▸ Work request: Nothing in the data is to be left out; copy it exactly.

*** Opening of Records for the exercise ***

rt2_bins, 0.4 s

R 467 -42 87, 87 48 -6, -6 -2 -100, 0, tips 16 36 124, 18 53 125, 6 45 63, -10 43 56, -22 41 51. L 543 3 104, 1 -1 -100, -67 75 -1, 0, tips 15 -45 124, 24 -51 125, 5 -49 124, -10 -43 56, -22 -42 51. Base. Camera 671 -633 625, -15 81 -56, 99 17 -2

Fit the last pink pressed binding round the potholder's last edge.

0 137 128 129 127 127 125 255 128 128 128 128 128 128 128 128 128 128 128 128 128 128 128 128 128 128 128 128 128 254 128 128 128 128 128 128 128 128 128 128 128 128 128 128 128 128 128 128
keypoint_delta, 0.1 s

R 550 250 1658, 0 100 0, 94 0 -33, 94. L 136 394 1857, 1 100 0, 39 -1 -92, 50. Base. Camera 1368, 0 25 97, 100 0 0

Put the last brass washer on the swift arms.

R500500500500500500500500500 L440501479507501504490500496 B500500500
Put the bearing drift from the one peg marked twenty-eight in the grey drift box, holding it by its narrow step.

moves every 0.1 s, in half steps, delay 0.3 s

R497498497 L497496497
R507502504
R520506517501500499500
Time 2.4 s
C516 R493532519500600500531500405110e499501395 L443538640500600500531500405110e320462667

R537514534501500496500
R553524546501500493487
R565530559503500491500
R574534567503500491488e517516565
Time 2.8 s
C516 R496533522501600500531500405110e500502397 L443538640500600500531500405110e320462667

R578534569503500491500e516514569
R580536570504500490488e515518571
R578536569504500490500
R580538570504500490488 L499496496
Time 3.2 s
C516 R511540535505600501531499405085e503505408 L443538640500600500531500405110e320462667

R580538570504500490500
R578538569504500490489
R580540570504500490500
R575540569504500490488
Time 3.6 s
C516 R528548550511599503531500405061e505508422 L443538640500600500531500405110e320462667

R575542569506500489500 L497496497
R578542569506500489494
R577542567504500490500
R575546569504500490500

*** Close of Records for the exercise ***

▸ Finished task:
rt2_bins, 0.4 s

R 467 -42 87, 87 48 -6, -6 -2 -100, 0, tips 16 36 124, 18 53 125, 6 45 63, -10 43 56, -22 41 51. L 543 3 104, 1 -1 -100, -67 75 -1, 0, tips 15 -45 124, 24 -51 125, 5 -49 124, -10 -43 56, -22 -42 51. Base. Camera 671 -633 625, -15 81 -56, 99 17 -2

Fit the last pink pressed binding round the potholder's last edge.

0 137 128 129 127 127 125 255 128 128 128 128 128 128 128 128 128 128 128 128 128 128 128 128 128 128 128 128 128 254 128 128 128 128 128 128 128 128 128 128 128 128 128 128 128 128 128 128
keypoint_delta, 0.1 s

R 550 250 1658, 0 100 0, 94 0 -33, 94. L 136 394 1857, 1 100 0, 39 -1 -92, 50. Base. Camera 1368, 0 25 97, 100 0 0

Put the last brass washer on the swift arms.

R500500500500500500500500500 L440501479507501504490500496 B500500500
Put the bearing drift from the one peg marked twenty-eight in the grey drift box, holding it by its narrow step.

moves every 0.1 s, in half steps, delay 0.3 s

R497498497 L497496497
R507502504
R520506517501500499500
Time 2.4 s
C516 R493532519500600500531500405110e499501395 L443538640500600500531500405110e320462667

R537514534501500496500
R553524546501500493487
R565530559503500491500
R574534567503500491488e517516565
Time 2.8 s
C516 R496533522501600500531500405110e500502397 L443538640500600500531500405110e320462667

R578534569503500491500e516514569
R580536570504500490488e515518571
R578536569504500490500
R580538570504500490488 L499496496
Time 3.2 s
C516 R511540535505600501531499405085e503505408 L443538640500600500531500405110e320462667

R580538570504500490500
R578538569504500490489
R580540570504500490500
R575540569504500490488
Time 3.6 s
C516 R528548550511599503531500405061e505508422 L443538640500600500531500405110e320462667

R575542569506500489500 L497496497
R578542569506500489494
R577542567504500490500
R575546569504500490500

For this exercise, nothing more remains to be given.